“Doe din din,” my two-year-old says, excitedly, looking up from the Ipad.
“Yes, Sam, you can play gold ninja,” says five-year-old Mikey, sighing like an overworked babysitter.
“Boo din din,” Sam says.
“Yes, ok, you can play blue ninja,” Mikey says, hitting the Ipad screen a few times until a blue cartoon ninja starts running across it.
“Bo!” says Sam, pointing to the screen.
“Yes, meow, that’s a cat,” sighs Mikey.
“Gung,” says Sam.
“No, Sam, we don’t have any juice,” says Mikey.
“GUNG!” Sam screams, starting to cry.
“Mikey is right,” I say.
And he is.
Sam is still lingering in the “severe delay” speech range, but by some beautiful brotherly magic, Mikey always understands him.
Is this a trick of the autism? Some part of Mikey’s brain that is so attuned to detail that he genuinely hears a difference I can’t? Both kids hear background noise long before anyone else. Even at one, both would point to their ears and gasp and sure enough, if I listened hard, I could hear the miles-away garbage truck, the distant airplane, the faintly chugging train.
The underside of that exquisite sensitivity is torment. Hair dryers and blenders and vacuum cleaners cause real physical pain, like chain saws revving to life next to their ears. Public bathrooms are a nightmare—the shrieking hand dryers and howling toilets might as well be out of a horror movie. I can’t risk drinking water when I’m out with the kids—there are no potty breaks until we get home.
“Time for a haircut!” I say, distracting Sam in his quest for juice. Mikey is largely tolerant of haircuts now, but for Sam they are still a nightmare, even after a year of near-daily desensitization programs with ABA.
“Ah ba ba!” yells Sam, as I pull out scissors and a towel.
“Mommy, he wants a lollipop,” says Mikey. Sam knew this was his special treat for tolerating the haircut a minute or two at a time.
“It’s coming Sam,” I say. “First haircut, then lollipop.” I show him the visual picture board to explain.
“Ah ba ba!” yells Sam again, the same sound as before.
“Now he is saying that he wants to watch Astroblast during the haircut,” translates Mikey.
I stop and stare at him.
“How can you tell?” I ask.
“Well, sometimes he says ‘ah ba ba,’ and sometimes he says ‘ah ba ba’,” Mikey says, pronouncing both words identically, just like Sam does. “So that’s how you know which one is lollipop and which one is Astroblast!”
I start to wonder how we will function next week, when Sam’s translator starts kindergarten and he is stuck with just me and my lumbering, inadequate ears for six hours a day.

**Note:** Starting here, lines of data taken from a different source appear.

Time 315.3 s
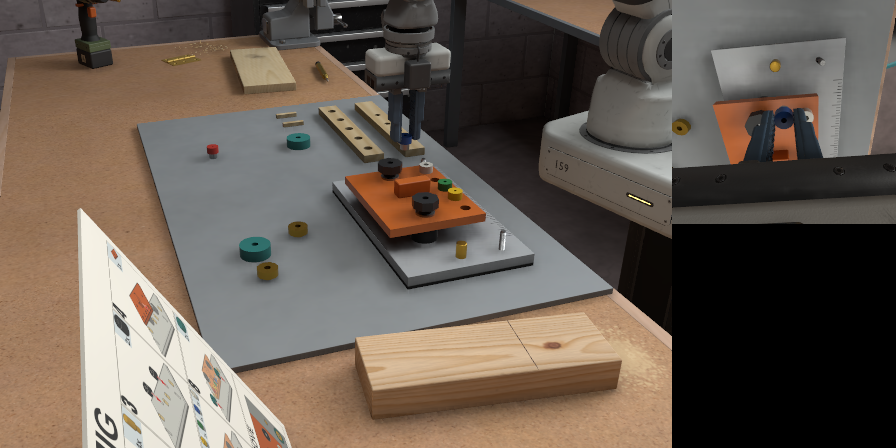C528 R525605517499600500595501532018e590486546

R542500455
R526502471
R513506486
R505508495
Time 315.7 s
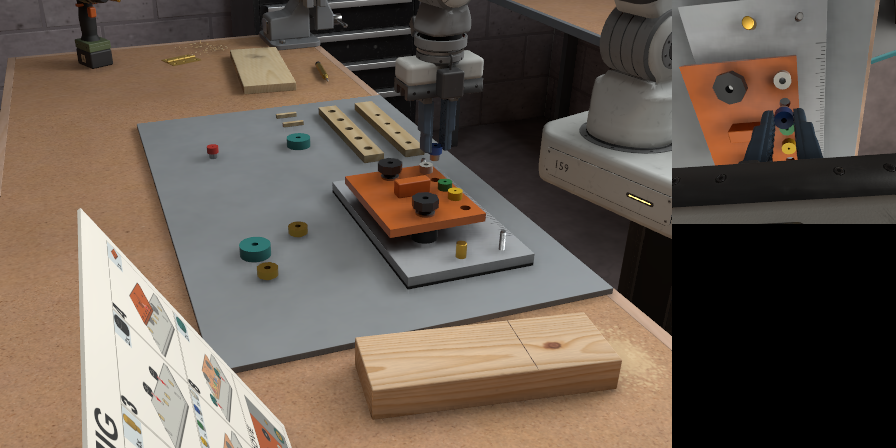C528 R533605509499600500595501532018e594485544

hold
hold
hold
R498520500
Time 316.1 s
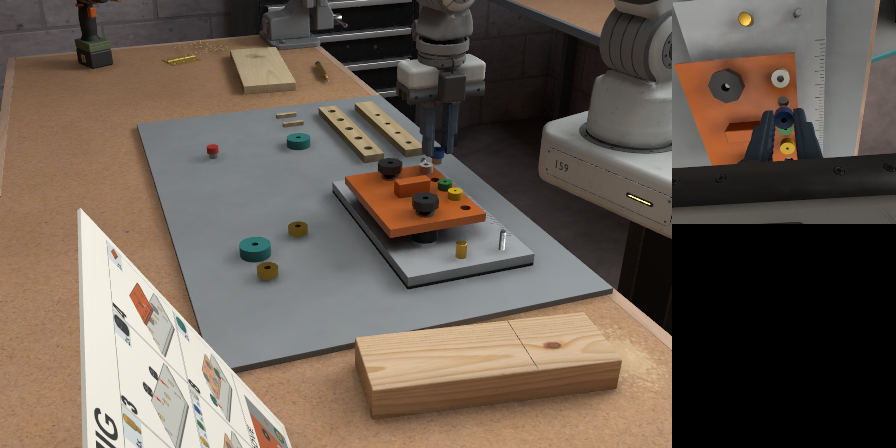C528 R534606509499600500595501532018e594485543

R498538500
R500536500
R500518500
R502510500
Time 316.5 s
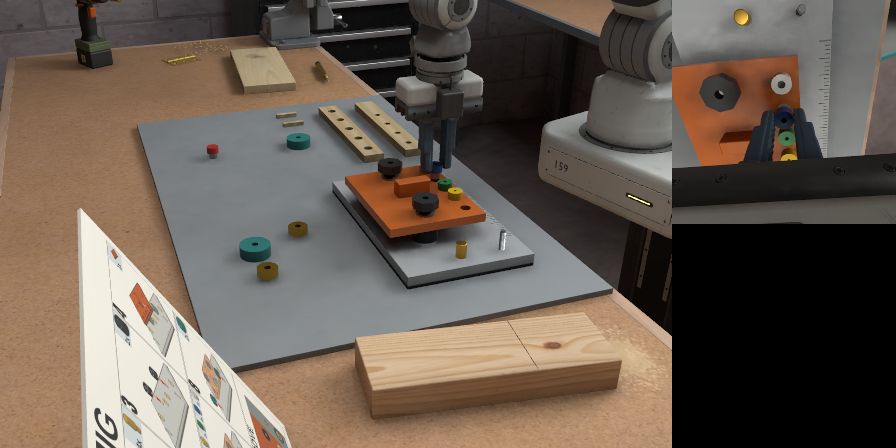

Ninety percent of the time, I would trade my kids’ exquisite sensitivity to noise in a millisecond. Please, powers that be, give them a world where the background noise gets filtered out so human voices can take center stage. Make it so a car alarm doesn’t leave them sobbing, so all the best kid stuff—parades and fireworks and movies on the big screen—might someday be possible and not painful. Ninety percent of the time I would say please, just please let them live easier in this loud, angry, oncoming-semi of a world.
But in this ten percent, Mikey’s little ears hear the difference between ah ba ba and ah ba ba. They know that yay yo yee yee is “Lego City” and heh heh is “seven.” In this ten percent, he can help Sam out of the torment of delayed speech and into a world of talking and being understood. He is offering a connection I can’t, with all my neurotypical limitations. He is—they are—exactly where and whom they are meant to be.
And if I listen closely, I can hear it.